Mr. Burt: “It seems like it should be.”
LR: “Why, because you want it to be a word?”
Mr. Burt: “Look it up.”
Mind you, the whole time Mr. Burt was going on about xenit and axetin and xarent and tintax and a number of other made-up words, not all of which were appropriate for all audiences, he could have played extra, for a respectable twenty points. After about forty minutes had elapsed in his turn, I finally cried out, in exasperation, “Just settle for extra already!”
To which Mr. Burt replied, “I’m not going to settle.”
“You have to settle!” I retorted. “Sometimes you have no choice but to settle!”

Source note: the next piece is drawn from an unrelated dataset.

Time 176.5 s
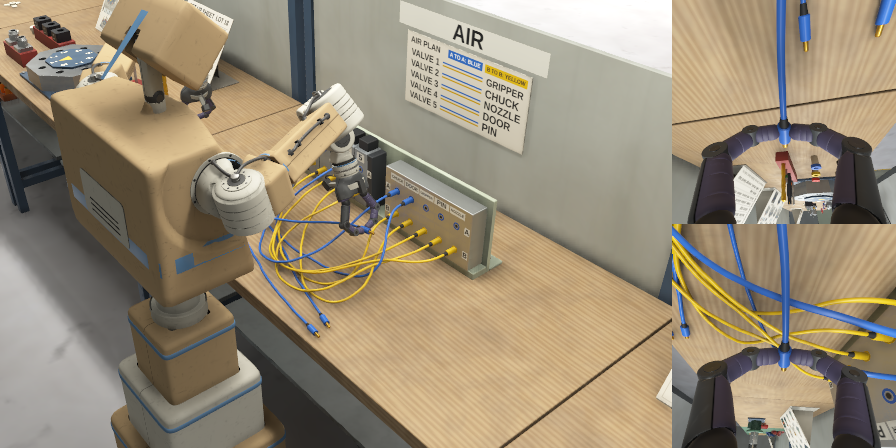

Mr. Burt maintained his cool. “I never settle. How would you have liked it if I’d just settled for some ugly girl at Baylor? But I didn’t settle, I waited, and I found you.”
I suppose I ought to have been melted by this, but despite my love of BBC costume dramas, I’m not particularly romantic. “You didn’t find me. I found you on that stupid college dating website you’d forgotten all about! I contacted you!”
Mr. Burt sheepishly laid down extra and took his twenty points.
Actually, that is a lie. Mr. Burt realized that if he played extra, it would leave a double word score and a triple word score square open for me. So he played rex. (Which, interestingly, in addition to a king, also means “an animal with a single wavy layer of hair.”)


Lol that’s cute, you have to give it to him a little bit.
I am the worst scrabble player. Mainly because I’m the opposite of Mr. Burt. I just play and then realize oh crap if I would’ve done something differently, I could’ve scored more points.